20 enero, 2026

Feliz Navidad, aunque la vida duela.

La Navidad es, para la tradición cristiana, el momento de recordar el nacimiento de Jesucristo, símbolo de esperanza, humildad y amor al prójimo.

Sin embargo, en Ecuador y en el mundo, la fiesta se vive cada vez más atravesada por el consumo: regalos, decoraciones, viajes y experiencias que desplazan el sentido espiritual.

La dualidad entre lo sagrado y lo comercial genera un debate que se repite año tras año.

En Ecuador, las cadenas de supermercados y los centros comerciales refuerzan sus campañas desde noviembre, con promociones y eventos que apelan más al consumo que a la espiritualidad.

El resultado es una fiesta que, para muchos, se vive más en clave comercial que religiosa.

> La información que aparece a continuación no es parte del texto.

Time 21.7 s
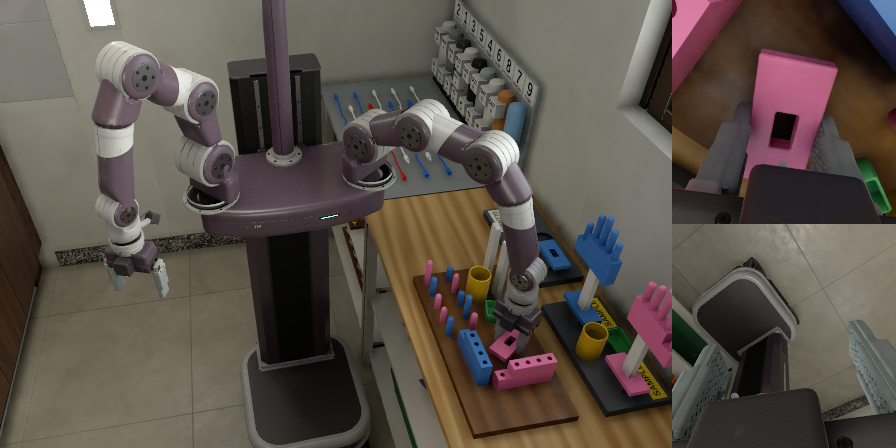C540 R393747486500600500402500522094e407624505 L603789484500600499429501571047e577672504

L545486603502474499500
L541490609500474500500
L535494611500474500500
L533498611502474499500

El debate cultural: espiritualidad vs. consumo

La tensión entre fe y comercio no es nueva, pero se intensifica en sociedades cada vez más secularizadas.

Para los cristianos, entre los que me incluyo, la Navidad debería ser un recordatorio del mensaje de humildad y amor de Jesús.

Para otros, es una oportunidad de encuentro social y disfrute, sin necesidad de un trasfondo religioso.

En Ecuador, este debate se refleja en la coexistencia de dos realidades: familias que mantienen la misa de Nochebuena como centro de la celebración y otras que priorizan la cena, los regalos y las vacaciones.

La pregunta que surge es si la Navidad perdió su esencia o si simplemente se transformó en una fiesta cultural más amplia, donde se consume licor, cenas y se usan las tarjetas de crédito.

En todo caso, intento enviar un mensaje reflexivo y menos consumista, construido a partir de la esperanza de un 2026 menos complicado que los años anteriores.

UN MENSAJE PARA UNA NAVIDAD CON SENTIDO

En un Ecuador marcado por la incertidumbre cultural, social y económica, la Navidad nos enfrenta a una contradicción profunda: celebramos el nacimiento de un mensaje de humildad y amor en medio de una cultura que promueve el exceso, el endeudamiento y el consumo como sinónimo de felicidad.

Es cierto que esta costumbre parece imposible de cambiar; el mercado, las tarjetas de crédito y la publicidad ya forman parte del paisaje navideño. Sin embargo, aceptar esta realidad no significa renunciar al sentido.

Tal vez el desafío no sea eliminar el consumo, sino recolocarlo en su justa dimensión. La Navidad puede seguir siendo un espacio de encuentro, de mesa compartida y de alegría, sin que el valor de la celebración se mida por el precio de los regalos o por la deuda acumulada en enero.

En un país golpeado por crisis cíclicas, recordar que la solidaridad, la empatía y el cuidado del otro también son formas de celebrar es un acto casi contracultural.

Dar un mensaje menos consumista hoy implica rescatar gestos simples: compartir tiempo, escuchar, agradecer y ayudar a quien tiene menos.

Implica también cuestionar la idea de que la felicidad se compra y reconocer que, incluso en medio de la modernidad y el comercio, todavía es posible vivir una Navidad más humana, más consciente y más cercana a las realidades del Ecuador.

Quizás la esencia de la Navidad no se haya perdido, sino que espera ser redescubierta, no en los centros comerciales, sino en la capacidad de las personas de encontrarse, cuidarse y construir esperanza, aun en tiempos difíciles.

Feliz Navidad, aunque la vida duela.